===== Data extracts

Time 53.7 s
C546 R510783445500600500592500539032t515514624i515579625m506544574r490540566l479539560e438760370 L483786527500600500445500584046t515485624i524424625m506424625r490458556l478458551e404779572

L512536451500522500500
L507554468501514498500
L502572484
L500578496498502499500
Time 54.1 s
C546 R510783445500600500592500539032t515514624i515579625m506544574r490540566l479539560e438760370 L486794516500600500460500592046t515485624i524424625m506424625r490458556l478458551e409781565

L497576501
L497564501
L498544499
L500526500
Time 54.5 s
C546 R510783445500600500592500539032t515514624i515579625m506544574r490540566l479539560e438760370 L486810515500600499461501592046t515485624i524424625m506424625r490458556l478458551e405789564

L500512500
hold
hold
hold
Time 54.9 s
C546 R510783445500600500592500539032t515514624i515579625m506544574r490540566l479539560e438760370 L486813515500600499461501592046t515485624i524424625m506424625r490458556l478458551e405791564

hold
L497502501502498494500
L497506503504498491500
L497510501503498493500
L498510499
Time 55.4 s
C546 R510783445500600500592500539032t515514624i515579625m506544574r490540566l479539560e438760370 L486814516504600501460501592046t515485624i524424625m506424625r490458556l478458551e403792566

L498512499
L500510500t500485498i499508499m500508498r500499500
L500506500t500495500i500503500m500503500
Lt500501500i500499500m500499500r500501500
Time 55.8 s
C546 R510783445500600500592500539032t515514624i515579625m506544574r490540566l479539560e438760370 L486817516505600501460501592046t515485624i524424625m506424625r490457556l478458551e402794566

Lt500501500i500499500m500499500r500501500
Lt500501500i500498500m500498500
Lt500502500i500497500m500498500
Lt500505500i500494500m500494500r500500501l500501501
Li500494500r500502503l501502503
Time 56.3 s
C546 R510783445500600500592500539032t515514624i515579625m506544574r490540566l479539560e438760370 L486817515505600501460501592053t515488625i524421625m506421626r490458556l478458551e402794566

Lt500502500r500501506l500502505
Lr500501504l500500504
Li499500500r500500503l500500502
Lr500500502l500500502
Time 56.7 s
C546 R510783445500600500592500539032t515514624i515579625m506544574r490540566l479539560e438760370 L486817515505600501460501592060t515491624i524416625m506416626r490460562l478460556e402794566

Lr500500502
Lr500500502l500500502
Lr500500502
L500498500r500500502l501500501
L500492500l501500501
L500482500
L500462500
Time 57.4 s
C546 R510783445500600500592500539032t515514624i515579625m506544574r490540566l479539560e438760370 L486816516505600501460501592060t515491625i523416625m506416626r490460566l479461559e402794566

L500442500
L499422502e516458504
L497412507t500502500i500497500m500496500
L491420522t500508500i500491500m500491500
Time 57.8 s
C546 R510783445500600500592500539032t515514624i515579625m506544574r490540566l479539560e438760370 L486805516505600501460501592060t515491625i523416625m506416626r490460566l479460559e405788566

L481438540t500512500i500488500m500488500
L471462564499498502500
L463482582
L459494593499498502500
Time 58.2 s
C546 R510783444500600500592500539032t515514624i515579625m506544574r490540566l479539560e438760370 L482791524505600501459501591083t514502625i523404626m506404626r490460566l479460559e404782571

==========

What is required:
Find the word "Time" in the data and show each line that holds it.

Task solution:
Time 53.7 s
Time 54.1 s
Time 54.5 s
Time 54.9 s
Time 55.4 s
Time 55.8 s
Time 56.3 s
Time 56.7 s
Time 57.4 s
Time 57.8 s
Time 58.2 s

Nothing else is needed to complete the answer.